Based on real tasks from a production multi-agent workflow.
Create a file tasks.txt with one task per line:
Implement add-agent CLI command with SPEC.md generation
Add known_debt.md as standard protocol memory file
Write quickstart guide with protocol comparison table
agent-estimate estimate --file tasks.txt| Task | Model | Tier | Agent | Base PERT (O/M/P) | Modifiers | Effective Duration | Human Equivalent |
|---|---|---|---|---|---|---|---|
| Implement add-agent CLI command with SPEC.md generation | coding | M | Claude | 25m / 50m / 90m (E=52.5m) | spec 1.00 x warm 1.00 x fit 1.00 = 1.00 | 52.5m | 190.9m |
| Add known_debt.md as standard protocol memory file | coding | M | Codex | 25m / 50m / 90m (E=52.5m) | spec 1.00 x warm 1.00 x fit 1.00 = 1.00 | 52.5m | 190.9m |
| Write quickstart guide with protocol comparison table | coding | M | Gemini | 25m / 50m / 90m (E=52.5m) | spec 1.00 x warm 1.00 x fit 1.00 = 1.00 | 52.5m | 190.9m |
| Wave | Tasks | Duration | Agent Assignments (amortized review) |
|---|---|---|---|
| 0 | All 3 tasks | 75.4m | Claude: add-agent CLI +15m review; Codex: known_debt.md +15m review; Gemini: quickstart guide +15m review |
| Metric | Value |
|---|---|
| Best case | 44.7m |
| Expected case | 75.4m |
| Worst case | 117.2m |
| Human-speed equivalent | 572.8m |
| Compression ratio | 7.60x |
| Review overhead (per-task, pre-amortization) | 45m |
| Agent | Task Count | Total Work | Estimated Cost |
|---|---|---|---|
| Claude | 1 | 60.4m | $1.45 |
| Codex | 1 | 60.4m | $0.97 |
| Gemini | 1 | 60.4m | $1.09 |
Implement add-agent CLI command with SPEC.md generation
- Add known_debt.md as standard protocol memory file: Estimate (68m) exceeds gpt_5_3 p80 threshold (60m). Consider splitting the task.

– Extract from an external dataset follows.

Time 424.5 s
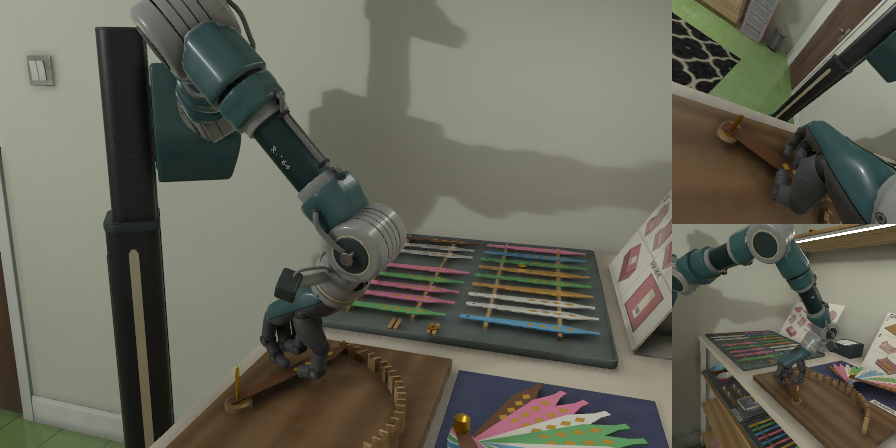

- Write quickstart guide with protocol comparison table: Estimate (68m) exceeds gemini_3_pro p80 threshold (45m). Consider splitting the task.
These three tasks were dispatched to real agents in a production multi-agent workflow:
| Task | Agent | Estimated | Actual | Review | Outcome |
|---|---|---|---|---|---|
| add-agent CLI | Claude | 75.4m | ~90m | 2 rounds (R2 LGTM) | Merged |
| Protocol memory file | Codex | 75.4m | ~20m | Clean merge | Merged |
| Quickstart + README | Claude | 75.4m | ~45m | 2 rounds | Merged |
Wall clock: All three ran in parallel. Total elapsed ~90m (bounded by the slowest task). Sequential human equivalent: ~573m (~9.5 hours).
Actual compression: 6.4x (90m wall clock / 573m human equivalent). The estimate predicted 7.6x — close, because one task (add-agent CLI) needed an extra review round that pushed it past the expected case.
The METR warnings were useful: Codex's task landed well under the threshold (20m actual vs 60m warning), but the warning correctly flagged that the Gemini-assigned task was near its reliability limit.
Multi-agent sessions are where agent-estimate delivers the most value. Three agents working in parallel produce 7.6x compression — ~75 minutes wall clock vs ~9.5 hours of sequential human work. The wave planner automatically assigns tasks to agents, schedules them in parallel, and flags reliability risks via METR warnings. You see the total cost ($3.51), parallelism benefit, and risk before committing compute.